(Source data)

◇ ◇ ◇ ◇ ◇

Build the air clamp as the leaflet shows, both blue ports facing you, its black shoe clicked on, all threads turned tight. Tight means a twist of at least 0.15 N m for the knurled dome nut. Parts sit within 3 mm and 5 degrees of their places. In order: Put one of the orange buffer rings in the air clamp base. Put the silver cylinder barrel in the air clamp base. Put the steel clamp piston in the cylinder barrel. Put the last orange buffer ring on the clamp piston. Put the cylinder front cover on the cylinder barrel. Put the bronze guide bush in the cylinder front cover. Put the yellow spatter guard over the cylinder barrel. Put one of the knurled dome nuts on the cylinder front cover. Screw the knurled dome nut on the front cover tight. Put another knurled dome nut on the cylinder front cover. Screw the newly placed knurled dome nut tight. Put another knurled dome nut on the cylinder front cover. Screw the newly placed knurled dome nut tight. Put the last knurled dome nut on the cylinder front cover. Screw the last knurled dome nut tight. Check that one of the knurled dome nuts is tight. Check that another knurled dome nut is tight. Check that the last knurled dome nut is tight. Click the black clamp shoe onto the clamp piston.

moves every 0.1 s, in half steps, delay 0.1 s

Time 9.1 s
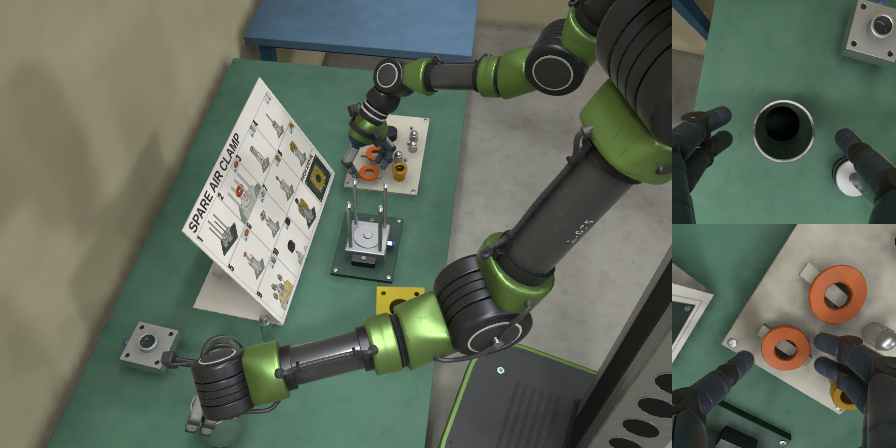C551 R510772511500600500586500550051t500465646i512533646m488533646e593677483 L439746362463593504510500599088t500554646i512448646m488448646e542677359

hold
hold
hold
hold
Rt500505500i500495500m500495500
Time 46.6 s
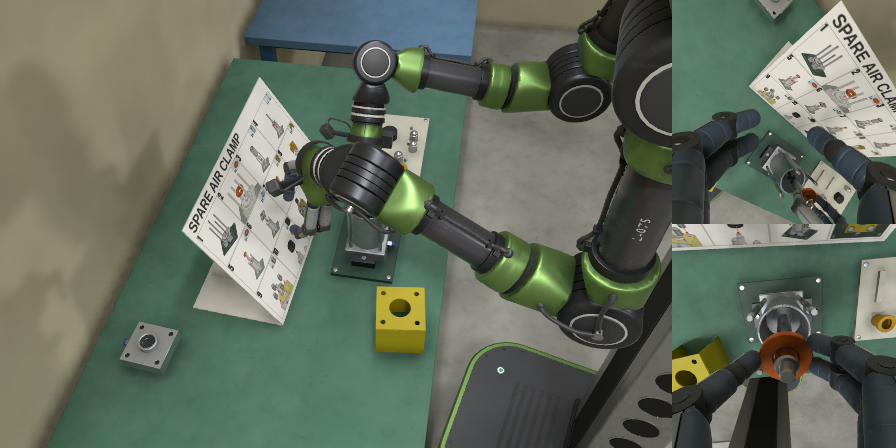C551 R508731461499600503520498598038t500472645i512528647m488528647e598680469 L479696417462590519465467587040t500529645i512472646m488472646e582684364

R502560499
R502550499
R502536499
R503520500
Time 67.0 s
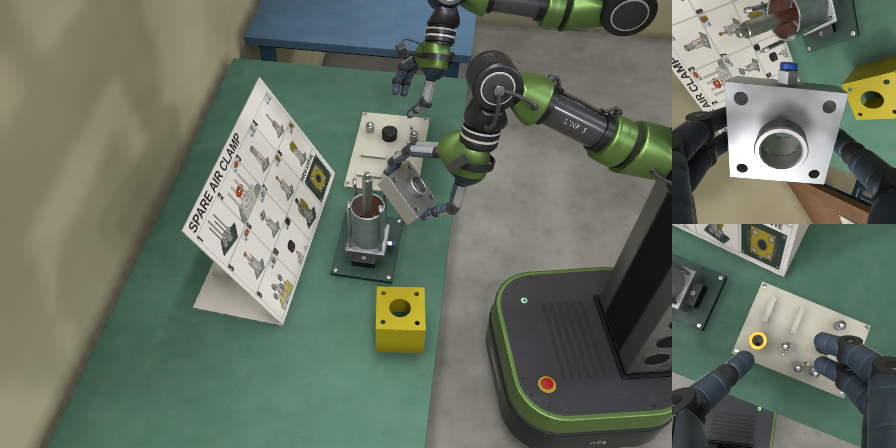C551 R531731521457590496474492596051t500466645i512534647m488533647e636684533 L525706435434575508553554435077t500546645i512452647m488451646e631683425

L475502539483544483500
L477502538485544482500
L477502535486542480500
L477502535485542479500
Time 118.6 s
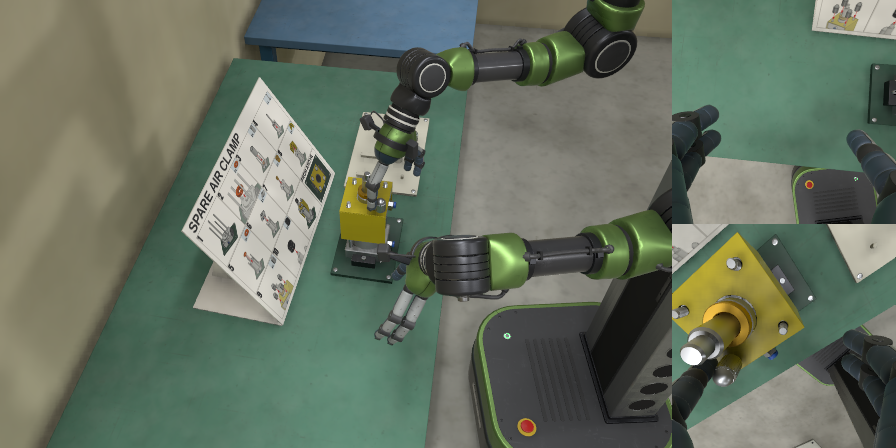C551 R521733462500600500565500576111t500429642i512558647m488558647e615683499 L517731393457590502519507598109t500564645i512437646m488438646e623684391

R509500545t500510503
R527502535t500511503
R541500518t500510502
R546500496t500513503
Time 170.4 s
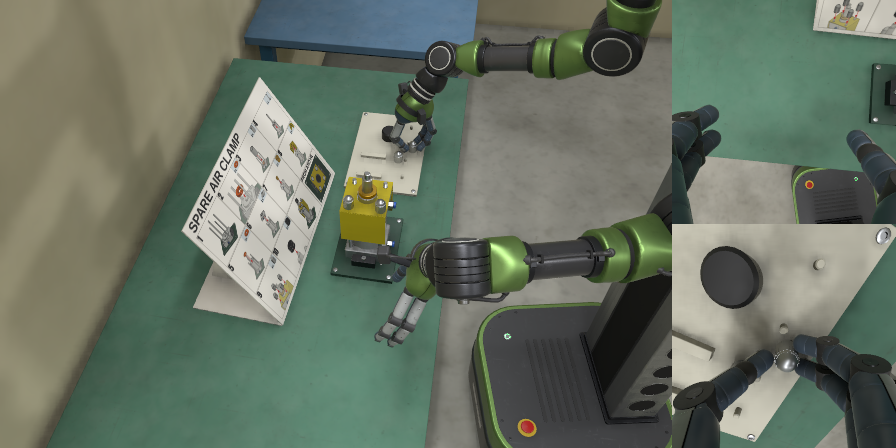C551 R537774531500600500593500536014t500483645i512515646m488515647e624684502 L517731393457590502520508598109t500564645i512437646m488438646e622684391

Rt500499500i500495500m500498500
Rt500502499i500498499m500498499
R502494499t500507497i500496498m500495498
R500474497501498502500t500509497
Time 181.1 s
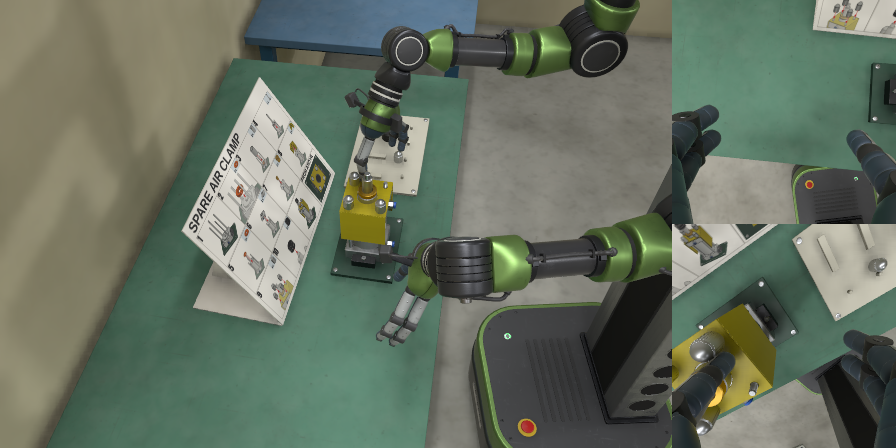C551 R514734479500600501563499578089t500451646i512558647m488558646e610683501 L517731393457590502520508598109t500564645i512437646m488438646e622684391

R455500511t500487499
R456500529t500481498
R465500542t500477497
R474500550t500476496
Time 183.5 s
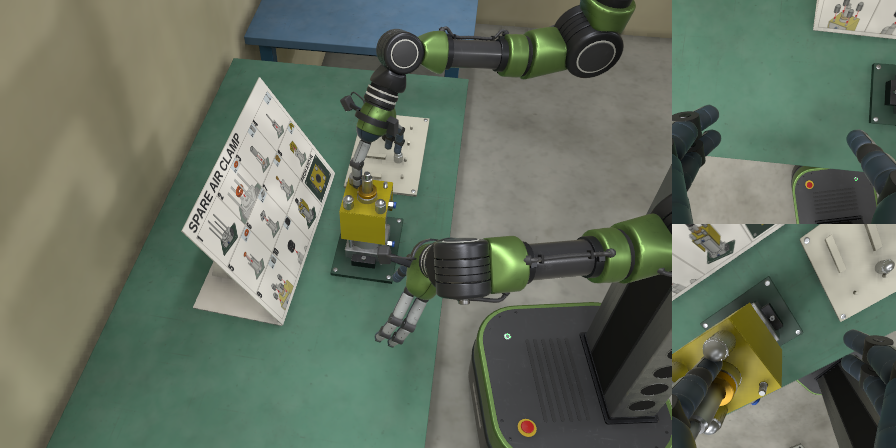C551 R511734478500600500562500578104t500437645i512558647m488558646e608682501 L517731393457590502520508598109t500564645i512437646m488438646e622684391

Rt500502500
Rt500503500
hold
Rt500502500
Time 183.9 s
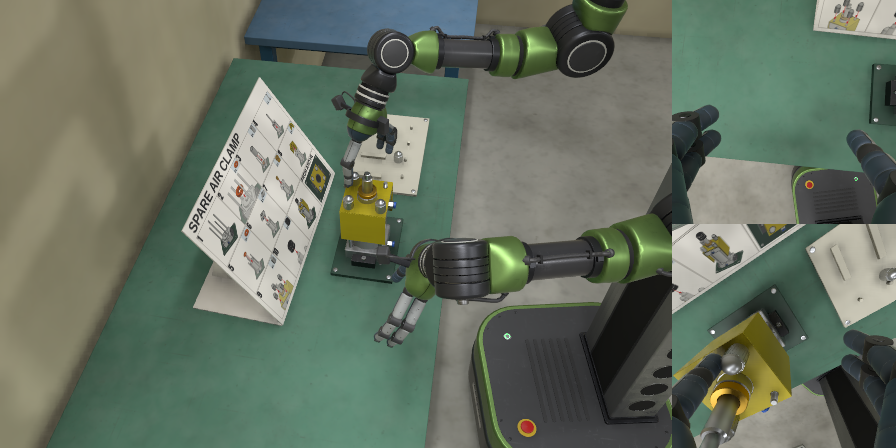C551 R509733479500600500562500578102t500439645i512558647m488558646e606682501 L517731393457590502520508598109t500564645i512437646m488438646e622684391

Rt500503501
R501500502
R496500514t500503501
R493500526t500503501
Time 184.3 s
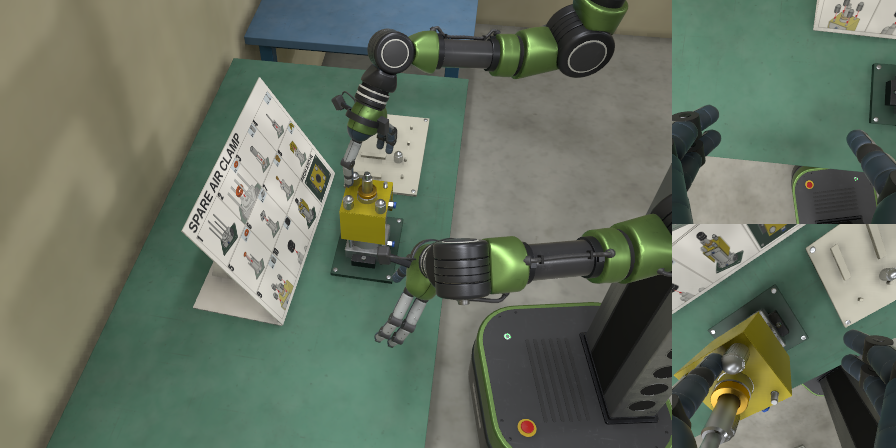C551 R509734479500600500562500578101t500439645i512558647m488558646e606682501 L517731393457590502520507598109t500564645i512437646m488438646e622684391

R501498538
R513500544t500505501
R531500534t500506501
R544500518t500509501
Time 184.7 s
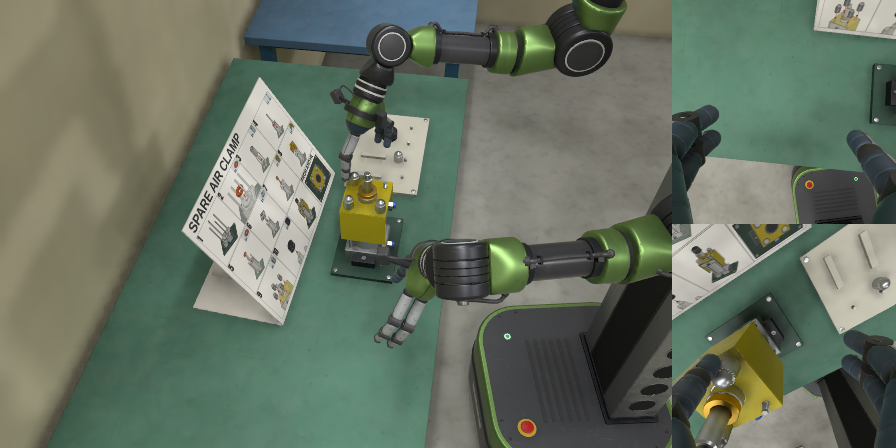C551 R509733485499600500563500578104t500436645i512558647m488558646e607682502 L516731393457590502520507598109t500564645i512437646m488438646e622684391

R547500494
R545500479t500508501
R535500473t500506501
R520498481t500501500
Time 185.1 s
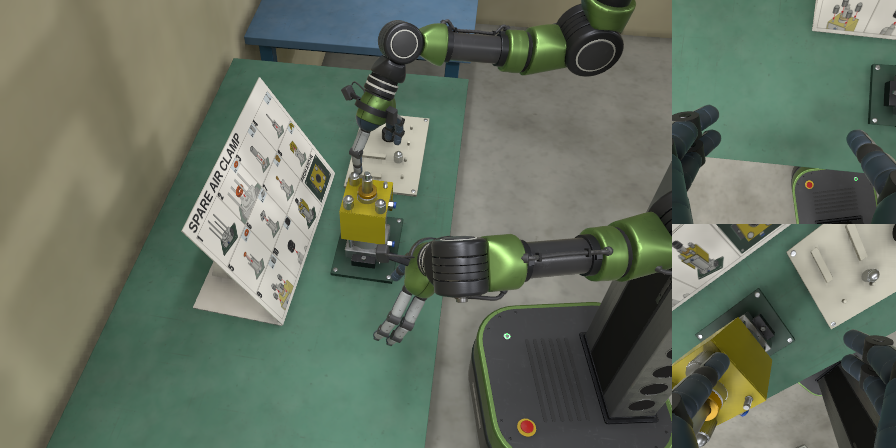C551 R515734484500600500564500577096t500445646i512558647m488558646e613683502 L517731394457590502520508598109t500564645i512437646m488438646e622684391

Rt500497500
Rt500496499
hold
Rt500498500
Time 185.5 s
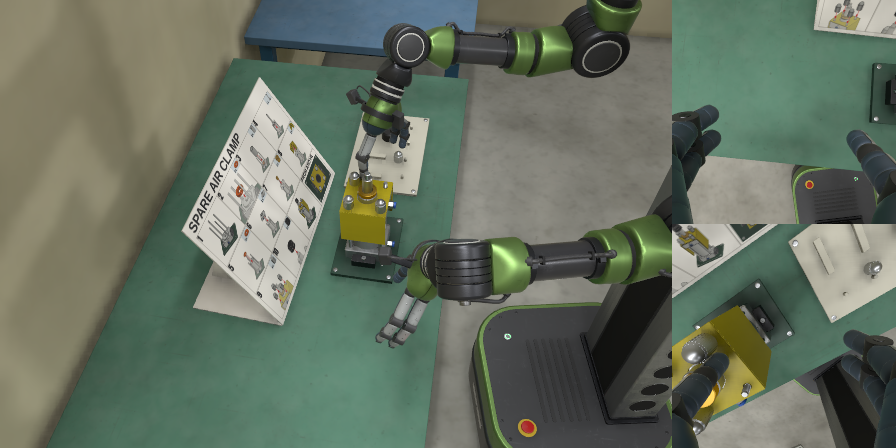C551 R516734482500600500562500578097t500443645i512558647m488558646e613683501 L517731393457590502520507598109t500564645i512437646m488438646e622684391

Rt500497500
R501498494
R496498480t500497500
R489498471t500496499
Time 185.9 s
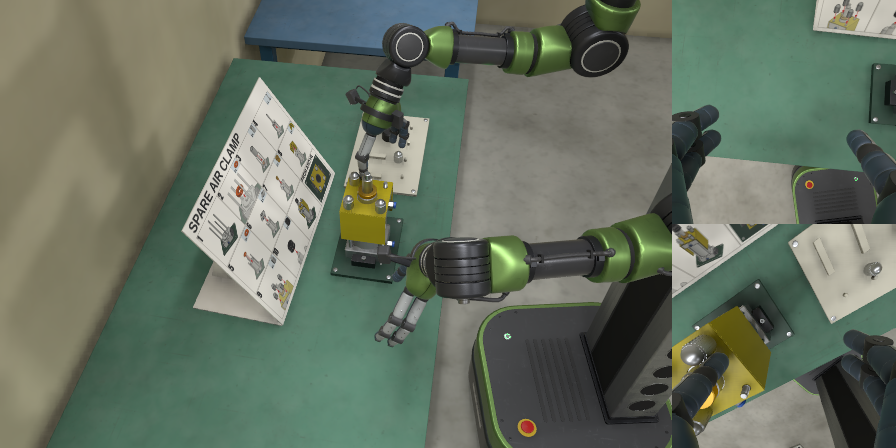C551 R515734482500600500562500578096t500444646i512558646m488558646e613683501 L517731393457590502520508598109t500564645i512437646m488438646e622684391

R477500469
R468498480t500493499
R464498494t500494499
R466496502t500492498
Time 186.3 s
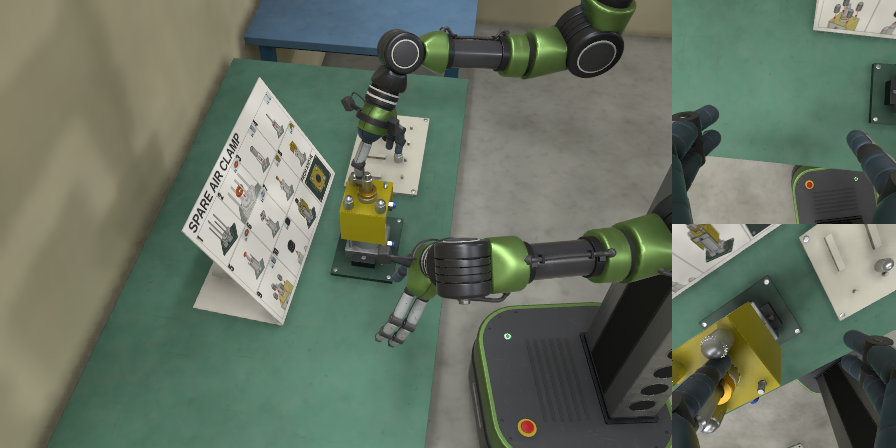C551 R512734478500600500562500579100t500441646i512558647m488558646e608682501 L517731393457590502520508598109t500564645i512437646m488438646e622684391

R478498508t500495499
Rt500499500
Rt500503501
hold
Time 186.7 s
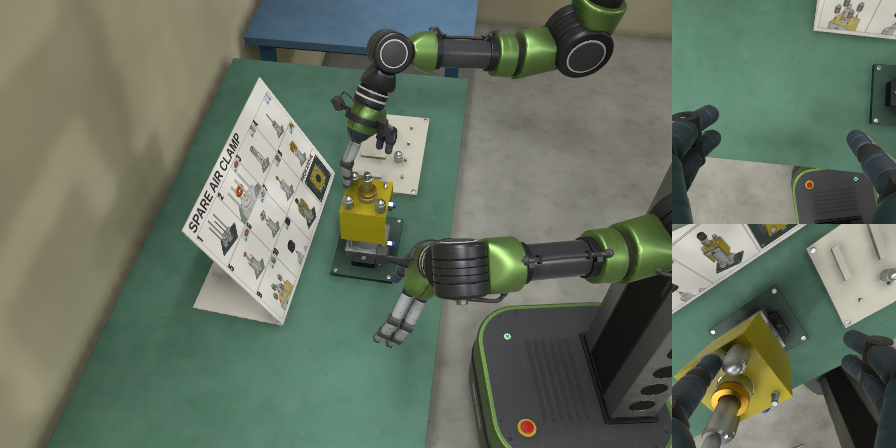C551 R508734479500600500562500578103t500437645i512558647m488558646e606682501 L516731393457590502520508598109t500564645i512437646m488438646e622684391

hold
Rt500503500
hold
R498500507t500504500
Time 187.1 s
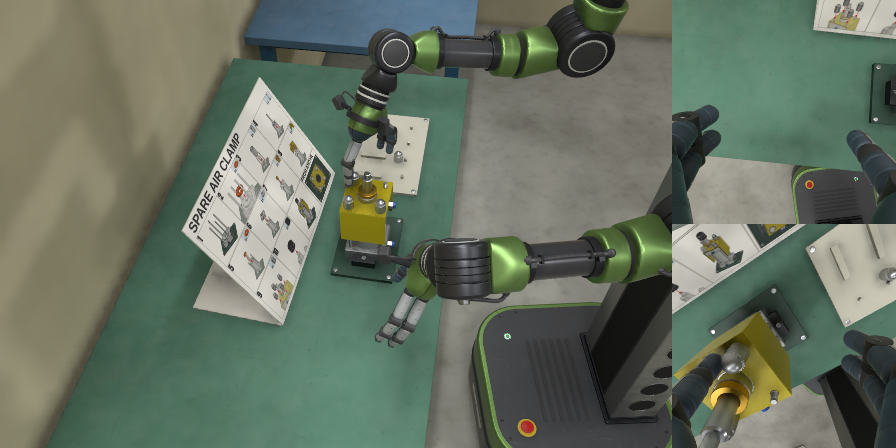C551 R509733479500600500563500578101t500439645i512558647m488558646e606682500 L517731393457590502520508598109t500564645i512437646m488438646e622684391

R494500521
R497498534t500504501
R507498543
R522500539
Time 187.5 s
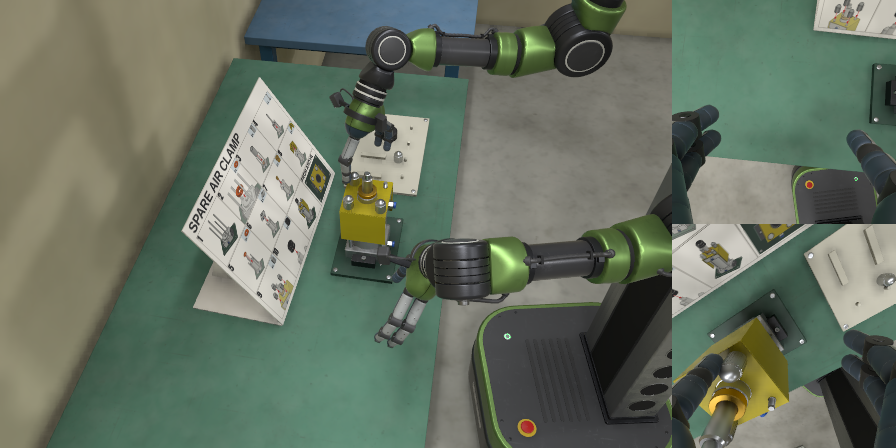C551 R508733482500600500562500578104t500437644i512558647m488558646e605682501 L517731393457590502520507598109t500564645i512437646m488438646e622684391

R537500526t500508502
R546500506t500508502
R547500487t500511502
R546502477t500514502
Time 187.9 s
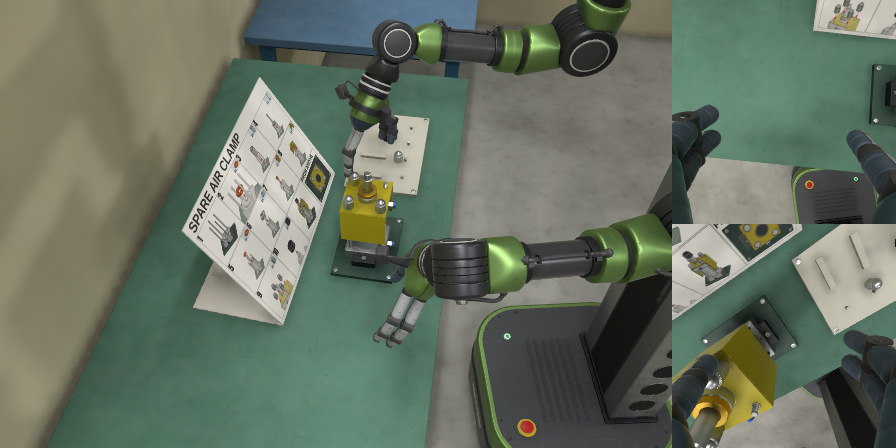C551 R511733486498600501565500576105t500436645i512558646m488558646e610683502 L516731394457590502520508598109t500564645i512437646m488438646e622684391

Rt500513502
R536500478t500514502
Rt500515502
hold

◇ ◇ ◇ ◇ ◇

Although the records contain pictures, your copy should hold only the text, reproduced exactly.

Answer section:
Build the air clamp as the leaflet shows, both blue ports facing you, its black shoe clicked on, all threads turned tight. Tight means a twist of at least 0.15 N m for the knurled dome nut. Parts sit within 3 mm and 5 degrees of their places. In order: Put one of the orange buffer rings in the air clamp base. Put the silver cylinder barrel in the air clamp base. Put the steel clamp piston in the cylinder barrel. Put the last orange buffer ring on the clamp piston. Put the cylinder front cover on the cylinder barrel. Put the bronze guide bush in the cylinder front cover. Put the yellow spatter guard over the cylinder barrel. Put one of the knurled dome nuts on the cylinder front cover. Screw the knurled dome nut on the front cover tight. Put another knurled dome nut on the cylinder front cover. Screw the newly placed knurled dome nut tight. Put another knurled dome nut on the cylinder front cover. Screw the newly placed knurled dome nut tight. Put the last knurled dome nut on the cylinder front cover. Screw the last knurled dome nut tight. Check that one of the knurled dome nuts is tight. Check that another knurled dome nut is tight. Check that the last knurled dome nut is tight. Click the black clamp shoe onto the clamp piston.

moves every 0.1 s, in half steps, delay 0.1 s

Time 9.1 s
C551 R510772511500600500586500550051t500465646i512533646m488533646e593677483 L439746362463593504510500599088t500554646i512448646m488448646e542677359

hold
hold
hold
hold
Rt500505500i500495500m500495500
Time 46.6 s
C551 R508731461499600503520498598038t500472645i512528647m488528647e598680469 L479696417462590519465467587040t500529645i512472646m488472646e582684364

R502560499
R502550499
R502536499
R503520500
Time 67.0 s
C551 R531731521457590496474492596051t500466645i512534647m488533647e636684533 L525706435434575508553554435077t500546645i512452647m488451646e631683425

L475502539483544483500
L477502538485544482500
L477502535486542480500
L477502535485542479500
Time 118.6 s
C551 R521733462500600500565500576111t500429642i512558647m488558647e615683499 L517731393457590502519507598109t500564645i512437646m488438646e623684391

R509500545t500510503
R527502535t500511503
R541500518t500510502
R546500496t500513503
Time 170.4 s
C551 R537774531500600500593500536014t500483645i512515646m488515647e624684502 L517731393457590502520508598109t500564645i512437646m488438646e622684391

Rt500499500i500495500m500498500
Rt500502499i500498499m500498499
R502494499t500507497i500496498m500495498
R500474497501498502500t500509497
Time 181.1 s
C551 R514734479500600501563499578089t500451646i512558647m488558646e610683501 L517731393457590502520508598109t500564645i512437646m488438646e622684391

R455500511t500487499
R456500529t500481498
R465500542t500477497
R474500550t500476496
Time 183.5 s
C551 R511734478500600500562500578104t500437645i512558647m488558646e608682501 L517731393457590502520508598109t500564645i512437646m488438646e622684391

Rt500502500
Rt500503500
hold
Rt500502500
Time 183.9 s
C551 R509733479500600500562500578102t500439645i512558647m488558646e606682501 L517731393457590502520508598109t500564645i512437646m488438646e622684391

Rt500503501
R501500502
R496500514t500503501
R493500526t500503501
Time 184.3 s
C551 R509734479500600500562500578101t500439645i512558647m488558646e606682501 L517731393457590502520507598109t500564645i512437646m488438646e622684391

R501498538
R513500544t500505501
R531500534t500506501
R544500518t500509501
Time 184.7 s
C551 R509733485499600500563500578104t500436645i512558647m488558646e607682502 L516731393457590502520507598109t500564645i512437646m488438646e622684391

R547500494
R545500479t500508501
R535500473t500506501
R520498481t500501500
Time 185.1 s
C551 R515734484500600500564500577096t500445646i512558647m488558646e613683502 L517731394457590502520508598109t500564645i512437646m488438646e622684391

Rt500497500
Rt500496499
hold
Rt500498500
Time 185.5 s
C551 R516734482500600500562500578097t500443645i512558647m488558646e613683501 L517731393457590502520507598109t500564645i512437646m488438646e622684391

Rt500497500
R501498494
R496498480t500497500
R489498471t500496499
Time 185.9 s
C551 R515734482500600500562500578096t500444646i512558646m488558646e613683501 L517731393457590502520508598109t500564645i512437646m488438646e622684391

R477500469
R468498480t500493499
R464498494t500494499
R466496502t500492498
Time 186.3 s
C551 R512734478500600500562500579100t500441646i512558647m488558646e608682501 L517731393457590502520508598109t500564645i512437646m488438646e622684391

R478498508t500495499
Rt500499500
Rt500503501
hold
Time 186.7 s
C551 R508734479500600500562500578103t500437645i512558647m488558646e606682501 L516731393457590502520508598109t500564645i512437646m488438646e622684391

hold
Rt500503500
hold
R498500507t500504500
Time 187.1 s
C551 R509733479500600500563500578101t500439645i512558647m488558646e606682500 L517731393457590502520508598109t500564645i512437646m488438646e622684391

R494500521
R497498534t500504501
R507498543
R522500539
Time 187.5 s
C551 R508733482500600500562500578104t500437644i512558647m488558646e605682501 L517731393457590502520507598109t500564645i512437646m488438646e622684391

R537500526t500508502
R546500506t500508502
R547500487t500511502
R546502477t500514502
Time 187.9 s
C551 R511733486498600501565500576105t500436645i512558646m488558646e610683502 L516731394457590502520508598109t500564645i512437646m488438646e622684391

Rt500513502
R536500478t500514502
Rt500515502
hold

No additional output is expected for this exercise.